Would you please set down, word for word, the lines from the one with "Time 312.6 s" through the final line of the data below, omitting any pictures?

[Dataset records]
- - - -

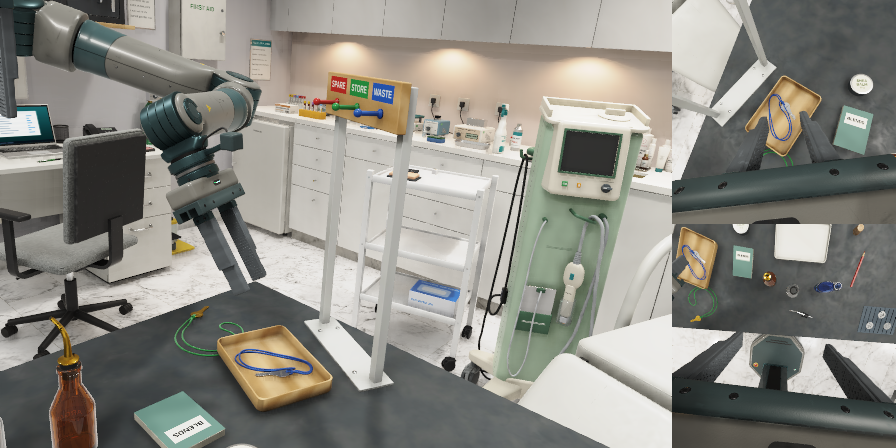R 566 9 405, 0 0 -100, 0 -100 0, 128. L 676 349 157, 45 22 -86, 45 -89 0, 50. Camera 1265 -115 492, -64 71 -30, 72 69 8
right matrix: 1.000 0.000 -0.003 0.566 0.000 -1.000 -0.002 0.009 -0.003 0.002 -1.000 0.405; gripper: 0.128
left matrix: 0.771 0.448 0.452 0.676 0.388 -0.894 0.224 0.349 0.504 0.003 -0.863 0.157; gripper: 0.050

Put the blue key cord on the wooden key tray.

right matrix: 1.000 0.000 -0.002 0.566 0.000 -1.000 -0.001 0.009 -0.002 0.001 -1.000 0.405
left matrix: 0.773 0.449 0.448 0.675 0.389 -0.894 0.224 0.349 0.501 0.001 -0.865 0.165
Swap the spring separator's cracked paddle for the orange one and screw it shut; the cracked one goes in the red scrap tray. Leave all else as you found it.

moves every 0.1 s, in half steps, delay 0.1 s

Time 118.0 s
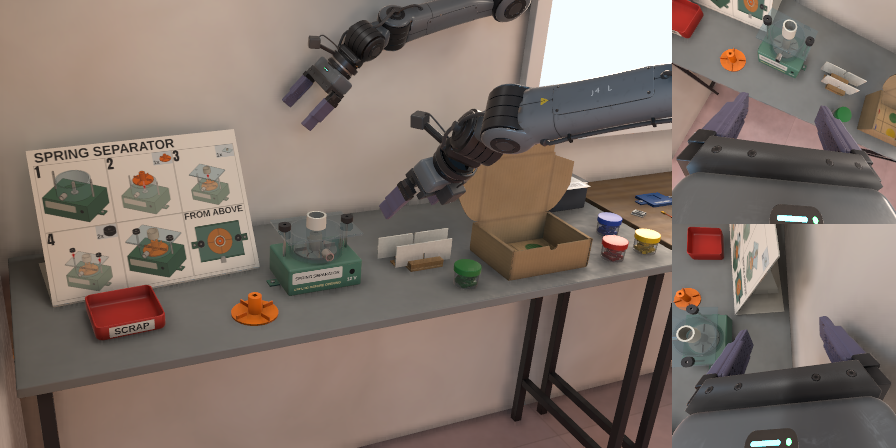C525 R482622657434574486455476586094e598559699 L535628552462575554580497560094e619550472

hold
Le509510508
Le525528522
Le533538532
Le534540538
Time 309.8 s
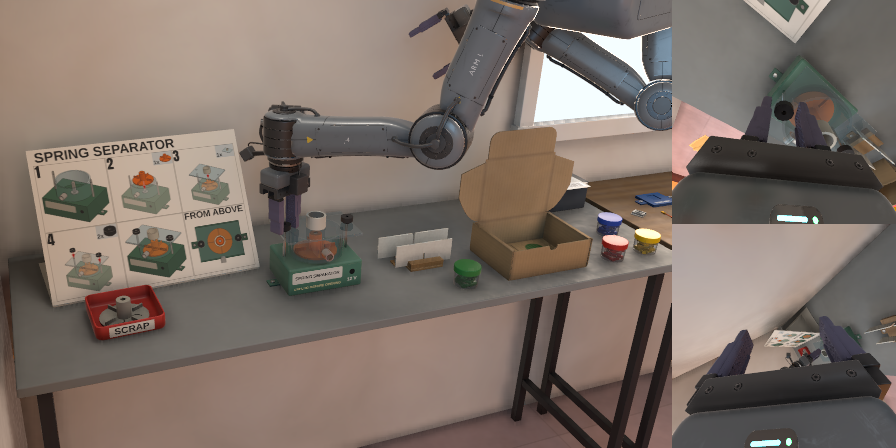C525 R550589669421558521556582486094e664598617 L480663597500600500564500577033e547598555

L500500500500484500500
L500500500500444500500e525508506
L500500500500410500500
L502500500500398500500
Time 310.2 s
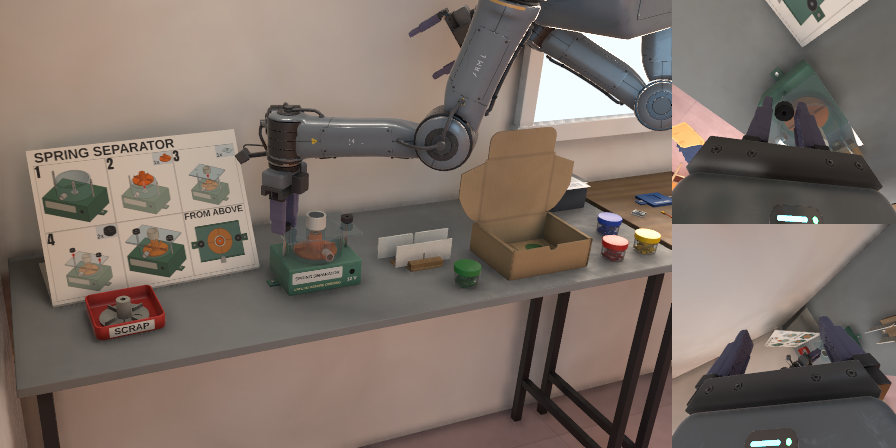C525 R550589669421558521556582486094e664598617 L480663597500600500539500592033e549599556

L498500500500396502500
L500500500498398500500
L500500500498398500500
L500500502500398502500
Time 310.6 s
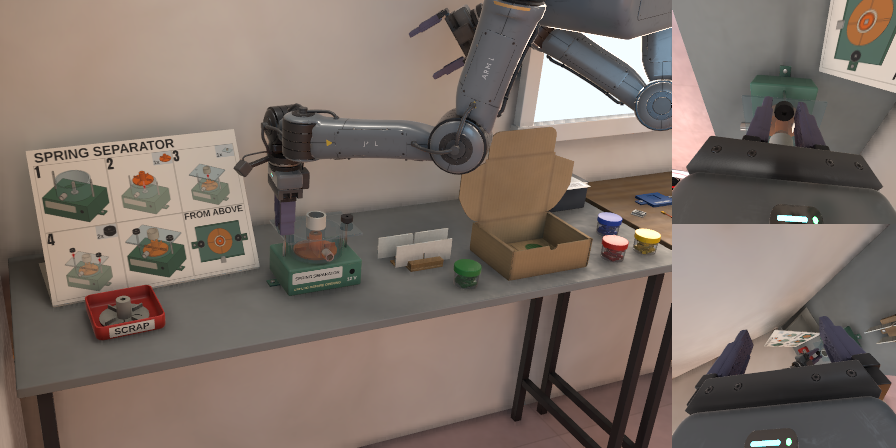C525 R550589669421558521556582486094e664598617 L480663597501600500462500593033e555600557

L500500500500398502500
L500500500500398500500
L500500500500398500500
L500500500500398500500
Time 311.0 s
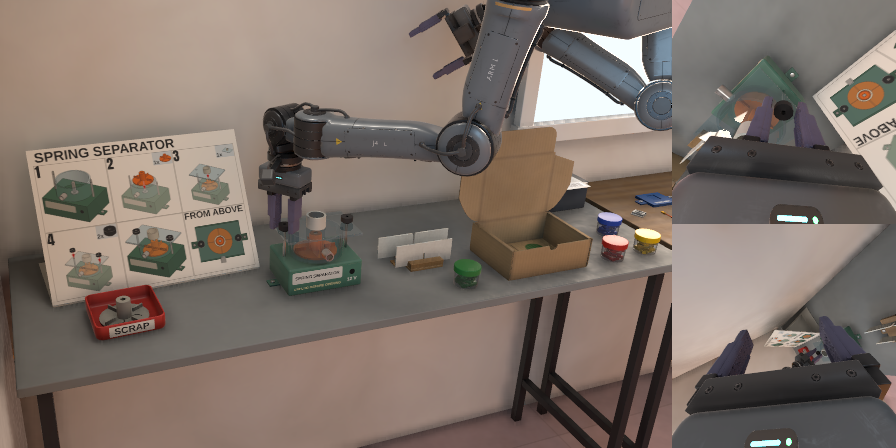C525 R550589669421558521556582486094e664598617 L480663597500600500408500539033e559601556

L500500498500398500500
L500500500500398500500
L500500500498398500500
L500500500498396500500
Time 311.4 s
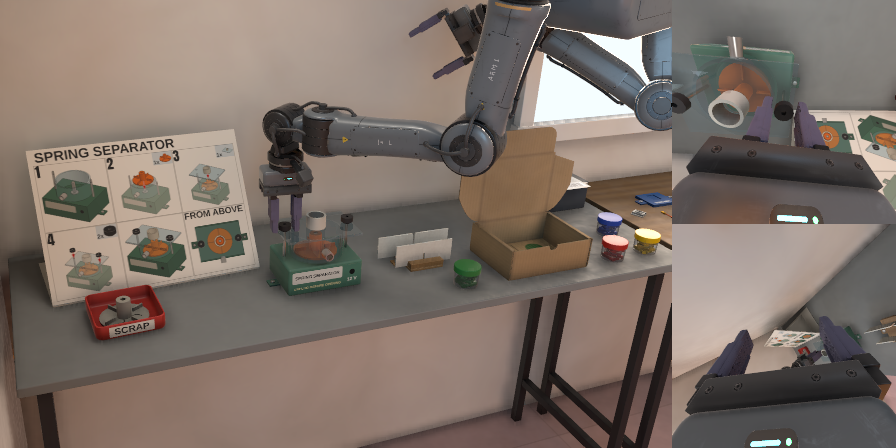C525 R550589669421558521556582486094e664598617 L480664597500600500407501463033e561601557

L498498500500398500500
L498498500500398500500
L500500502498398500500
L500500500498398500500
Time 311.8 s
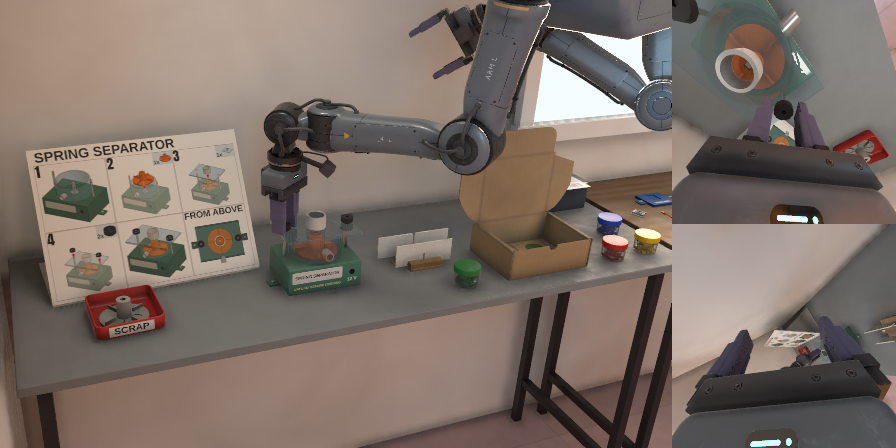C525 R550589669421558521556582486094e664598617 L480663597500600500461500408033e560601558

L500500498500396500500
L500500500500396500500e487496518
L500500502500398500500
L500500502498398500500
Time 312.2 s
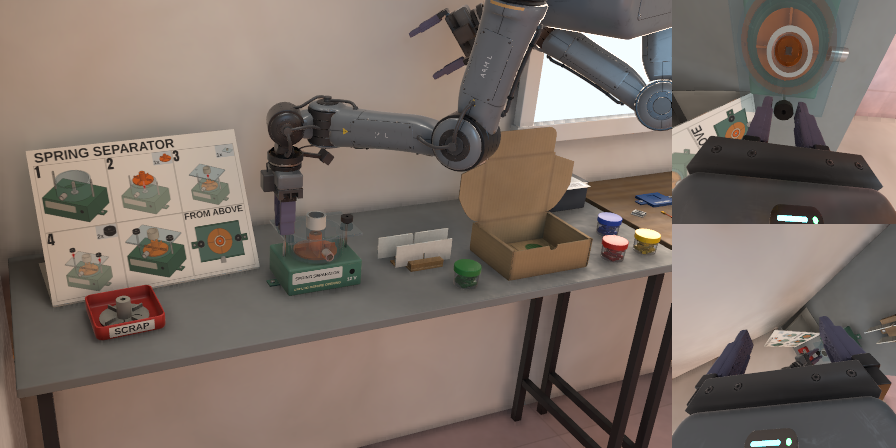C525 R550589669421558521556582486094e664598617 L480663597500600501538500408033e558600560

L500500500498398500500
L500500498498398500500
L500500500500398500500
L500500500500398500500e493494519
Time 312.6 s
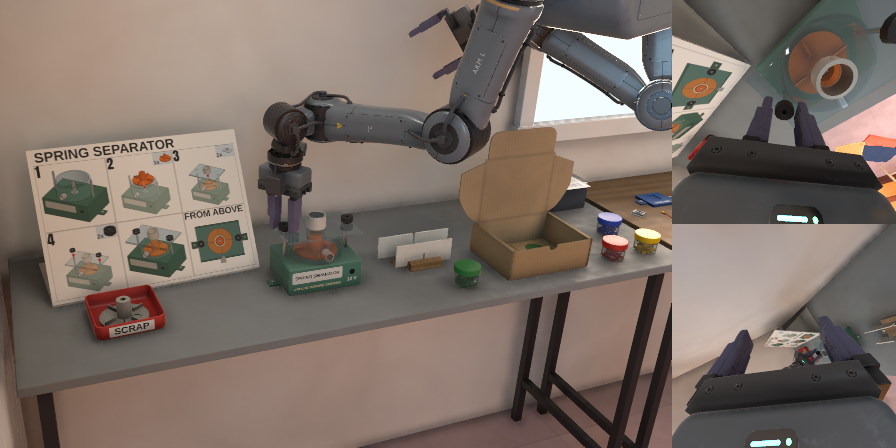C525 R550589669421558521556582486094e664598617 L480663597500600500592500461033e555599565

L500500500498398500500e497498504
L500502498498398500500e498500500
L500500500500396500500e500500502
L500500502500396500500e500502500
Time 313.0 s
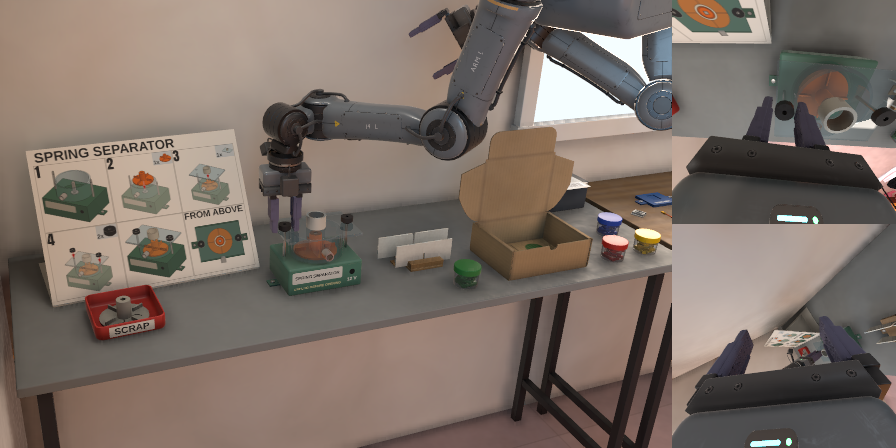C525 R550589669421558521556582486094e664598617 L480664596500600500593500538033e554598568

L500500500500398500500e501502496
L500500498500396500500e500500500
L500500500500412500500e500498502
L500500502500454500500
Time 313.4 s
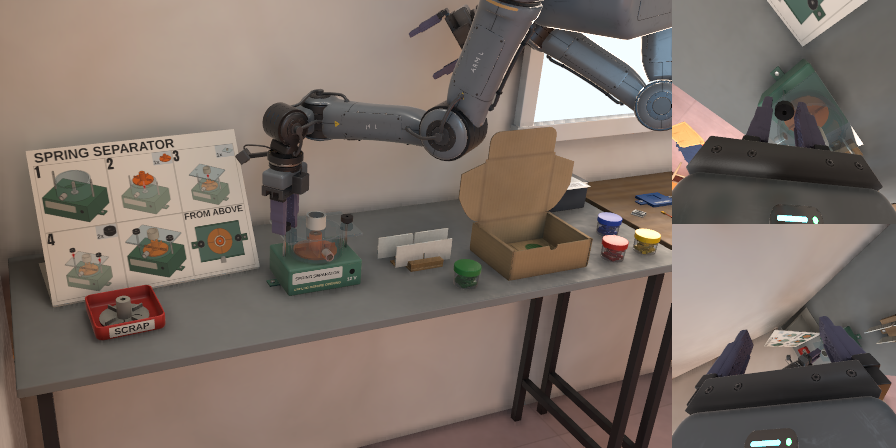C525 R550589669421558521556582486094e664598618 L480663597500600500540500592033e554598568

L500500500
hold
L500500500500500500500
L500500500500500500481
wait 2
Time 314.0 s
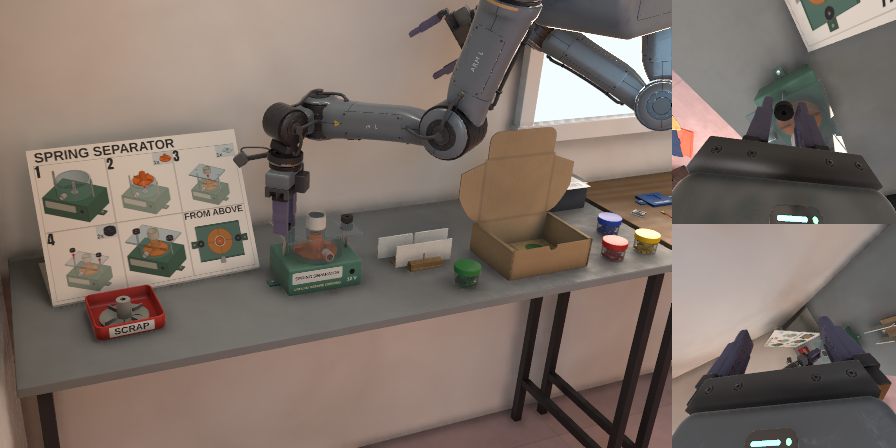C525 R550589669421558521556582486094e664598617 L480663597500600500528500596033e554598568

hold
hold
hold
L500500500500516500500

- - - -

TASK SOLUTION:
Time 312.6 s
C525 R550589669421558521556582486094e664598617 L480663597500600500592500461033e555599565

L500500500498398500500e497498504
L500502498498398500500e498500500
L500500500500396500500e500500502
L500500502500396500500e500502500
Time 313.0 s
C525 R550589669421558521556582486094e664598617 L480664596500600500593500538033e554598568

L500500500500398500500e501502496
L500500498500396500500e500500500
L500500500500412500500e500498502
L500500502500454500500
Time 313.4 s
C525 R550589669421558521556582486094e664598618 L480663597500600500540500592033e554598568

L500500500
hold
L500500500500500500500
L500500500500500500481
wait 2
Time 314.0 s
C525 R550589669421558521556582486094e664598617 L480663597500600500528500596033e554598568

hold
hold
hold
L500500500500516500500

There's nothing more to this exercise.